Theosophy taught that ancient civilizations had gained vast knowledge and wisdom, which had been ruined and dispersed in successive catastrophes. However, modern inquirers could reconstruct this knowledge by diligent study of ancient texts, primitive mythologies, and archaeological research. Historical religions, including Christianity, contained the misunderstood fossils of these glorious ancient truths.

To summarize, the Theosophical Society declared its goals thus:

  1. To form a nucleus of the Universal Brotherhood of Humanity, without distinction of race, creed, sex, caste, or color.
  2. To encourage the study of Comparative Religion, Philosophy, and Science.
  3. To investigate the unexplained laws of Nature and the powers latent in man.

The group’s motto was: There is No Religion Higher Than Truth.

Although its ideas were very influential, the Theosophical movement itself tended to splinter and fragment, and there were many offshoots and imitators. One of the most powerful was Rudolf Steiner’s Anthroposophy, which attained amazing influence in Continental Europe in the 1910s and 1920s. Theosophy was a prime source for later US movements like Mighty I AM, and the Church Universal and Triumphant. Theosophical ideas and sources also influenced African-American religion, through the Moorish Science Temple, and (indirectly) the Nation of Islam.

If the package of ideas I describe here sounds familiar, it is because virtually every part of it was eventually adopted by the New Age movement.

Next time, I’ll suggest just why Theosophical ideas held the power they did a century ago.

 

As I say, recent literature on Theosophy is extensive, but some great places to start include:

Joy Dixon, Divine Feminine: Theosophy and Feminism in England (Johns Hopkins, 2003)

Joscelyn Godwin, The Theosophical Enlightenment (State University of New York Press, 1994).

K. Paul Johnson, The Masters Revealed: Madam Blavatsky And The Myth Of The Great White Lodge (State University of New York Press, 1994).

June O. Leavitt, The Mystical Life of Franz Kafka (Oxford University Press, 2012).

Glenn Alexander Magee, ed., The Cambridge Handbook of Western Mysticism and Esotericism (Cambridge University Press, 2016).

Ken Monteith, Yeats and Theosophy (Routledge 2008).

Maurice Tuchman, ed., The Spiritual in Art: Abstract Painting 1890–1985 (Abbeville Press, 1986)

Peter Washington, Madame Blavatsky’s Baboon: A History Of The Mystics, Mediums, And Misfits Who Brought Spiritualism To America (Schocken Books, 1995).

Leigh Wilson, Modernism and Magic: Experiments with Spiritualism, Theosophy and the Occult (Edinburgh University Press, 2012).

One author in particular stands out, namely Nicholas Goodricke-Clarke, who died at a tragically early age in 2012. See especially Nicholas Goodrick-Clarke and Clare Goodrick-Clarke, G. R. S. Mead and the Gnostic Quest (Berkeley: North Atlantic Books, 2005). He was also general editor of an important series on Western Esoteric Masters. This included Richard Seddon’s Rudolf Steiner (North Atlantic Books, 2004). Goodricke-Clarke himself edited the volume in that series on Helena Blavatsky (North Atlantic Books, 2004).

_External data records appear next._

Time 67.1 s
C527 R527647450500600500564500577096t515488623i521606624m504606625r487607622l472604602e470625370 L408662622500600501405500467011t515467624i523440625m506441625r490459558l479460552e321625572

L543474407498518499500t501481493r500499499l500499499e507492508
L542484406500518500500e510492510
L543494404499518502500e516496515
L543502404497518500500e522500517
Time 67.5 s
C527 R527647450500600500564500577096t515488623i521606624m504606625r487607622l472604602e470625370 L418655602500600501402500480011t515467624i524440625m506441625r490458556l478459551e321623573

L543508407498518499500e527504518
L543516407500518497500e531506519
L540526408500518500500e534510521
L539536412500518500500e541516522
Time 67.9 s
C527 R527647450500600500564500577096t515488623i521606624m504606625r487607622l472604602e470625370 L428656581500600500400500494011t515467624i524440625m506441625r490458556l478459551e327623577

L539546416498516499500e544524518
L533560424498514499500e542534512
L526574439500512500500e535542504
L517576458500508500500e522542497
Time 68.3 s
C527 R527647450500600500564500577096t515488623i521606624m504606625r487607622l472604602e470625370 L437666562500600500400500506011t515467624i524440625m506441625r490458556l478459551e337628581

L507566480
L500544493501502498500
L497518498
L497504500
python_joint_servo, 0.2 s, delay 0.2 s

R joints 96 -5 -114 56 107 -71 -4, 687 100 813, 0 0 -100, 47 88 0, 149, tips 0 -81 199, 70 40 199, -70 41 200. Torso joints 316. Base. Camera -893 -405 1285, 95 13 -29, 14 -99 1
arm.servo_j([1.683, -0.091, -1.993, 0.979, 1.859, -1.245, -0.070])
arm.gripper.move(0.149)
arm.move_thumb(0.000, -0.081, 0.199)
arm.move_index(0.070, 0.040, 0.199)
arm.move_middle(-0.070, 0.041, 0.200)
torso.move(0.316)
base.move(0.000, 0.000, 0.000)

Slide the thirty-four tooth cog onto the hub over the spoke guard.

Although this is not strictly relevant to my discussion here, Goodricke-Clarke also published some really excellent work on the long-vexed question of the relationship between Nazism and the occult, and in the process dispelled a great many silly myths, falsehoods, and conspiracy theories. See his The Occult Roots of Nazism (Aquarian Press, 1985); and also his Black Sun: Aryan Cults, Esoteric Nazism And The Politics Of Identity (New York University Press, 2002). Goodricke-Clarke drew attention to the key influence of the movement of Ariosophy (“Aryan Knowledge”), a deviant offshoot of the Theosophy/Anthroposophy tradition.

Over the past decade, conferences and seminars have proliferated on Theosophy, the arts, literature and Modernism, and many have produced proceedings or published papers online. This is  a lively and flourishing area of scholarship.